Access provided by CONRICYT-eBooks. Download conference paper PDF
Similar content being viewed by others
Keywords
1 Introduction
Computational hydrodynamics (CHD) simulation has become a popular tool to accelerate the evaluation and optimization of engineering applications. Examples include flow simulation within the tight spacers of membrane modules for mitigating fouling tendency and optimizing flow configuration [1,2,3]. Besides membrane applications, the combination of CHD with other computational tools such as discrete element method (DEM) in porous media-related applications has also been introduced [4, 5]. Typically, a large-scale CHD simulation run would require significant data storage and proper management of the computer architecture. For example, a 100 million two-dimensional (2D) mesh involving three equations (continuity and momentum equations) would result in an approximate 600 million cell information (100 million * 2 * 3) to be managed during each iteration.
The two common computer architectures for large-scale CHD applications are (a) message passing interface (MPI) and (b) Open Message Interface (OpenMP). The communication among the processors in MPI can either be point-to-point or collective [6]. For the former, the data exchange is between two sets of tasks, whereas the latter involves the communication among all CPUs for a given task. Both types of communication can involve blocking or non-blocking methodologies. The blocking method puts the program execution on hold until the message buffer slots within the computer memory are ready, which might incur a significant idle time for large number of CPUs. The non-blocking method proceeds on with the program execution and does not wait for the completion of the communication buffer. Thus, the idle time is eliminated but data loss may be incurred. MPI has been posited to be unsuitable for CHD architectures having large number of CPUs and high levels of memory hierarchy [6, 7]. Comparatively, OpenMP utilizes a shared memory architecture and does not require the message passing in MPI, which thus makes it straightforward for application. However, its scalability is restricted especially for industrial-scale flow problems via parallelization of the flow solver [6].
By coupling the PGAS-UPC architecture with the two-step explicit numerical scheme from the Lax–Wendroff family of predictors and correctors, a UPC-CHD model was developed and evaluated on three incompressible, viscous flow cases having moderate flow velocities under laminar conditions, namely (a) Blasius boundary layer, (b) Poiseuille’s flow, and (c) Couette’s flow. Validation of the implemented numerical scheme was achieved by comparing the three cases with their respective analytical solutions for the given hydrodynamic conditions, which showed good overall agreement. Lastly, we shall show that UPC-CHD performed more efficiently than MPI and OpenMP at their base designs in an SGI UV-2000 server with a maximum of 100 cores in this study.

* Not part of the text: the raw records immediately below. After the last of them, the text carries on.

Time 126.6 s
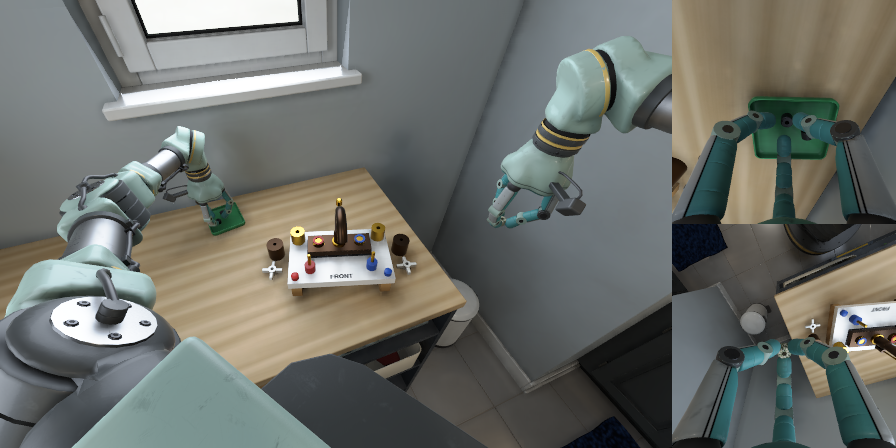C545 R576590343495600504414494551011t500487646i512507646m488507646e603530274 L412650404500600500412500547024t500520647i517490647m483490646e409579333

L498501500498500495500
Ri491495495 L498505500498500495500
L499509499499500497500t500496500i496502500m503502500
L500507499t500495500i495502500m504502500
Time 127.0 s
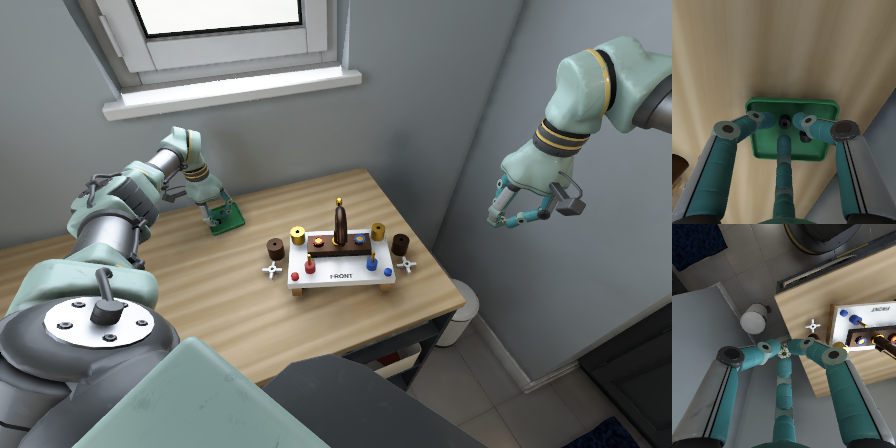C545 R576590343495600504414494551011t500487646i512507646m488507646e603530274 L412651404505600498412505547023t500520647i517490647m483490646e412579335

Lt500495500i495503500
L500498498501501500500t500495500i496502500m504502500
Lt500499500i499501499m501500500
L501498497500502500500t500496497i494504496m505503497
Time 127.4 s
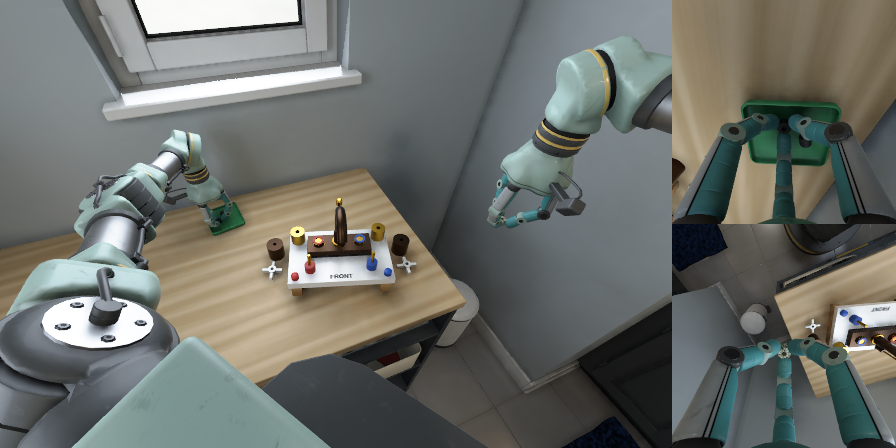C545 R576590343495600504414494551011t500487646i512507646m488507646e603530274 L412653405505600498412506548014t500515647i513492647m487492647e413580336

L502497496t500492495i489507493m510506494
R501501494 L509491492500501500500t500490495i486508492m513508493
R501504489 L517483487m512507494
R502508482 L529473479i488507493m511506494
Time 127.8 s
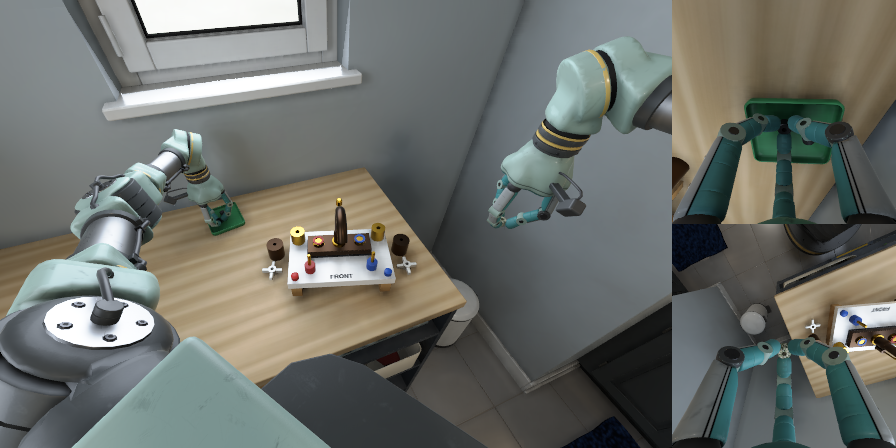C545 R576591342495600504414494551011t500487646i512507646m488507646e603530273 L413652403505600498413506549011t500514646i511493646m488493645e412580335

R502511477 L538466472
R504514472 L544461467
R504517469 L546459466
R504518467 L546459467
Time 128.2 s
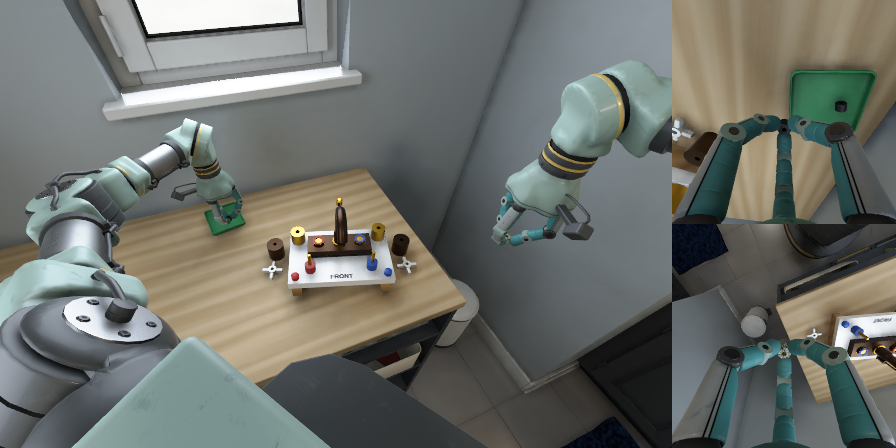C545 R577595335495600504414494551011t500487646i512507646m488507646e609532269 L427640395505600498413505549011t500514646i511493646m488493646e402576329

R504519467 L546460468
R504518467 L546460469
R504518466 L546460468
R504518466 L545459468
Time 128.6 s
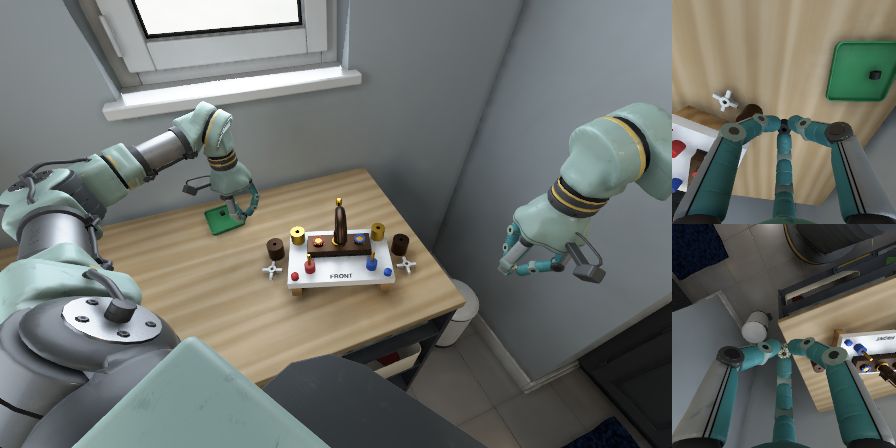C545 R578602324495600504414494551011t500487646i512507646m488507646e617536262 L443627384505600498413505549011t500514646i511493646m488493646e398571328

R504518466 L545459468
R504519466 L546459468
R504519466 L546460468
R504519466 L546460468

This paper is structured as follows. In Sect. 2, we describe the employed numerical scheme for resolving the following unsteady-state 2D incompressible CHD flow cases: (CHD case A) Blasius boundary layer (BL) flow, (CHD case B) Poiseuille’s plate flow and (CHD case C) Couette’s flow. This is followed by the description of the developed PGAS-UPC architecture in Sect. 3. The computational performance of the developed architecture is then compared with that of the shared memory SGI system and distributed memory HPC server in Sect. 4. Lastly, Sect. 5 describes the salient pointers as derived from this work.
2 Numerical Discretization
The governing equations for the viscous, unsteady, and incompressible flow in full conservative form [8,9,10], with the absence of external body forces, can be expressed in the compact form of Eq. 1.
where Q is the conservative temporal term, F and G are the convective flux vectors in the x and y directions, respectively, and \({G}_{Vx}\) and \({G}_{Vy}\) are the viscous flux vectors in the x and y directions, respectively.
The exact representations of the Q, F, G, \({G}_{Vx}\) and \({G}_{Vy}\) [8,9,10] are as follows:
where \({\rho }\) is the density of water (kg/m3), u is the horizontal velocity (m/s), v is the vertical velocity (m/s), \({p}\) is the pressure (kg/m2 s), \({E}_{t}\) is the energy term (kg m2/s), \({\mu }\) is the dynamic viscosity of water (kg/m s), \({u}_{x}\) is the x-derivative of the u velocity, \({u}_{y}\) is the y-derivative of the u velocity, \({v}_{x}\) is the x-derivative of \({u}\), and \({v}_{y}\) is the y-derivative of \({v}\).
Considering a representative control volume of a single node in Fig. 1, Eq. 2 is discretized over the control volume as shown in Eq. 3 [9, 10]. All others nodes within the numerical domain undergo the same discretization procedure.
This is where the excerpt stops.